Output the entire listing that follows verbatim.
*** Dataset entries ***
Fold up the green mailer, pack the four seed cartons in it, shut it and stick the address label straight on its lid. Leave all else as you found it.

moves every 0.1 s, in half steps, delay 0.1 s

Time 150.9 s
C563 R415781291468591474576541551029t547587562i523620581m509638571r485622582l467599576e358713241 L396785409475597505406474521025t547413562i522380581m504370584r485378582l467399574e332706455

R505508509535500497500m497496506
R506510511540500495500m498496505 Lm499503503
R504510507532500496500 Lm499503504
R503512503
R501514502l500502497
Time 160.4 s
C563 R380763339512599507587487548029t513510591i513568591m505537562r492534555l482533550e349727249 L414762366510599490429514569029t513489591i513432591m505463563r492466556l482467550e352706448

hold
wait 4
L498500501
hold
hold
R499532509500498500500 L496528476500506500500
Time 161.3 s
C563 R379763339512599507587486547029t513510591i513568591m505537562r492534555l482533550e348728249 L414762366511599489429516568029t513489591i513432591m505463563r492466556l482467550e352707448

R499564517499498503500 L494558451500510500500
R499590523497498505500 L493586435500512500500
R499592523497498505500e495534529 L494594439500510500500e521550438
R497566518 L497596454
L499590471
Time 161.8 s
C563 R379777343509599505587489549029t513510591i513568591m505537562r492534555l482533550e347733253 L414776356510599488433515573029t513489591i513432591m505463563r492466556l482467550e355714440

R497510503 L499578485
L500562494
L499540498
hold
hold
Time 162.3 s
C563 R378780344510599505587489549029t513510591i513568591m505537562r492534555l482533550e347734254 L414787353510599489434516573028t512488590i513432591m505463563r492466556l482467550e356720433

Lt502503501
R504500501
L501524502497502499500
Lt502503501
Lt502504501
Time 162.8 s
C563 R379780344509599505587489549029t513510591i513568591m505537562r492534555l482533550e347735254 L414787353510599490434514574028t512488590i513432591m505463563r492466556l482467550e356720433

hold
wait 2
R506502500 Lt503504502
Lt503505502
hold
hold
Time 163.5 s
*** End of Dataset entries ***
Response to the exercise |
Fold up the green mailer, pack the four seed cartons in it, shut it and stick the address label straight on its lid. Leave all else as you found it.

moves every 0.1 s, in half steps, delay 0.1 s

Time 150.9 s
C563 R415781291468591474576541551029t547587562i523620581m509638571r485622582l467599576e358713241 L396785409475597505406474521025t547413562i522380581m504370584r485378582l467399574e332706455

R505508509535500497500m497496506
R506510511540500495500m498496505 Lm499503503
R504510507532500496500 Lm499503504
R503512503
R501514502l500502497
Time 160.4 s
C563 R380763339512599507587487548029t513510591i513568591m505537562r492534555l482533550e349727249 L414762366510599490429514569029t513489591i513432591m505463563r492466556l482467550e352706448

hold
wait 4
L498500501
hold
hold
R499532509500498500500 L496528476500506500500
Time 161.3 s
C563 R379763339512599507587486547029t513510591i513568591m505537562r492534555l482533550e348728249 L414762366511599489429516568029t513489591i513432591m505463563r492466556l482467550e352707448

R499564517499498503500 L494558451500510500500
R499590523497498505500 L493586435500512500500
R499592523497498505500e495534529 L494594439500510500500e521550438
R497566518 L497596454
L499590471
Time 161.8 s
C563 R379777343509599505587489549029t513510591i513568591m505537562r492534555l482533550e347733253 L414776356510599488433515573029t513489591i513432591m505463563r492466556l482467550e355714440

R497510503 L499578485
L500562494
L499540498
hold
hold
Time 162.3 s
C563 R378780344510599505587489549029t513510591i513568591m505537562r492534555l482533550e347734254 L414787353510599489434516573028t512488590i513432591m505463563r492466556l482467550e356720433

Lt502503501
R504500501
L501524502497502499500
Lt502503501
Lt502504501
Time 162.8 s
C563 R379780344509599505587489549029t513510591i513568591m505537562r492534555l482533550e347735254 L414787353510599490434514574028t512488590i513432591m505463563r492466556l482467550e356720433

hold
wait 2
R506502500 Lt503504502
Lt503505502
hold
hold
Time 163.5 s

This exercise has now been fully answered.